White House calls Jan. 6 text revelations ‘disappointing’
White House press secretary Jen Psaki on Tuesday said text messages between Fox News hosts and former President Trump’s chief of staff on Jan. 6 were “disappointing” because they showed the hosts expressing concern in private but “spreading lies and conspiracy” in public.
“It’s disappointing and unfortunately not surprising that some of the very same individuals who were willing to warn, condemn, and express horror over what happened on Jan. 6 in private were totally silent in public, or even worse, were spreading lies and conspiracy theories and continued to since that time,” Psaki told reporters when asked about the newly revealed messages at a briefing.
“Unfortunately, we’ve seen a trend from the same individuals,” Psaki added.
Former Trump chief of staff Mark Meadows provided the messages to the select committee investigating the Jan. 6 attack on the Capitol, and the panel released them on Monday.
The records showed that Fox News hosts Sean Hannity, Laura Ingraham and Brian Kilmeade all pleaded with Meadows on Jan. 6 to get Trump to quell the violence at the Capitol.
“Mark, president needs to tell people in the Capitol to go home. This is hurting all of us. He is destroying his legacy,” Ingraham texted him.
Hannity asked whether Trump could make a statement and ask people to leave the Capitol.
“Please get him on TV. Destroying everything you have accomplished,” wrote Kilmeade.
The hosts went on to minimize Trump’s and his supporters’ role in the violence on their programs, instead condemning the insurrection and pointing to actions from other groups.

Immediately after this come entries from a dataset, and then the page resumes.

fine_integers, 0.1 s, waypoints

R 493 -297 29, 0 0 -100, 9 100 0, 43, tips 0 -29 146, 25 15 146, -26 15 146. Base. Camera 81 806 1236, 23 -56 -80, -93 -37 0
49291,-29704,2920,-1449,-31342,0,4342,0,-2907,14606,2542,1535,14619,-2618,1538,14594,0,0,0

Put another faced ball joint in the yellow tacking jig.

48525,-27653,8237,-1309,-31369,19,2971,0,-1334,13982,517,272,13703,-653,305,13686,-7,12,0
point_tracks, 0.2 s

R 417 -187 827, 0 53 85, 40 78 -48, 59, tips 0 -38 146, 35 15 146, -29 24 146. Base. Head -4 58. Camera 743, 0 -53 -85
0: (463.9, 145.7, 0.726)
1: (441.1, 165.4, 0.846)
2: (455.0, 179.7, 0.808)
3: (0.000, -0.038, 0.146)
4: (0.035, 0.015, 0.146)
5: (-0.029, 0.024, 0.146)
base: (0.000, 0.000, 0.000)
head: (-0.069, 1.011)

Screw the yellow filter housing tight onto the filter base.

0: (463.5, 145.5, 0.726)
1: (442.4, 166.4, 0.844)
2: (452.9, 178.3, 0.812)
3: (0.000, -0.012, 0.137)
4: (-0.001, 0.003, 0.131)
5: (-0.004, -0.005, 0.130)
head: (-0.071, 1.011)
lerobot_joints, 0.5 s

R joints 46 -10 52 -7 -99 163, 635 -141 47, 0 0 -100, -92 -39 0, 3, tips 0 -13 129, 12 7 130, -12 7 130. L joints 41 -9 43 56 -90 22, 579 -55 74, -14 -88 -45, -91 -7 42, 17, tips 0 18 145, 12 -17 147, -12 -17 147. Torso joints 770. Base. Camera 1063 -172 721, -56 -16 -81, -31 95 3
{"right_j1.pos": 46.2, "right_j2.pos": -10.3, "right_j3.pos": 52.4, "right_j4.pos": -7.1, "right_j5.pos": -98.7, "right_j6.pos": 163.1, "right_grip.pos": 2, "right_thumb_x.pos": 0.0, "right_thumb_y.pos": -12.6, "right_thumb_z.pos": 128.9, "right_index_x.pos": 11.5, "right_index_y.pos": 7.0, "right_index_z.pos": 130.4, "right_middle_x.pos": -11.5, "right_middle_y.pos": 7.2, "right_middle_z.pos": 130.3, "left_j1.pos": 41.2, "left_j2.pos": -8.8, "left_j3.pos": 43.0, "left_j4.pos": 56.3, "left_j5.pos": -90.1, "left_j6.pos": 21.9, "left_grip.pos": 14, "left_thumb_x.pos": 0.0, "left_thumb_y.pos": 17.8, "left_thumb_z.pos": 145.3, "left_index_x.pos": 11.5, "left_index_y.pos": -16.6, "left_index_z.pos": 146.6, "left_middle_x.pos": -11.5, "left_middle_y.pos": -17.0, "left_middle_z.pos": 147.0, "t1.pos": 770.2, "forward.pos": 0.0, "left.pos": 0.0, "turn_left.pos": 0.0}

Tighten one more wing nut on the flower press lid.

Ingraham, for instance, went on her program and suggested, without evidence, that the attack was perpetrated by members of the left-wing group antifa.
“From a chaotic Washington tonight, earlier today the Capitol was under siege by people who can only be described as antithetical to the MAGA movement,” Ingraham said on her show on Jan. 6, according to The New York Times.
“Now, they were likely not all Trump supporters, and there are some reports that antifa sympathizers may have been sprinkled throughout the crowd.”
The messages were among dozens that Meadows received from lawmakers and staffers amid the violence on Jan. 6, according to the committee. The records showed that Donald Trump Jr., the president’s eldest son, also pleaded with him to get Trump to publicly disavow the violence.
“We need an Oval Office address. He has to lead now. It has gone too far and gotten out of hand,” Trump Jr. wrote in one message.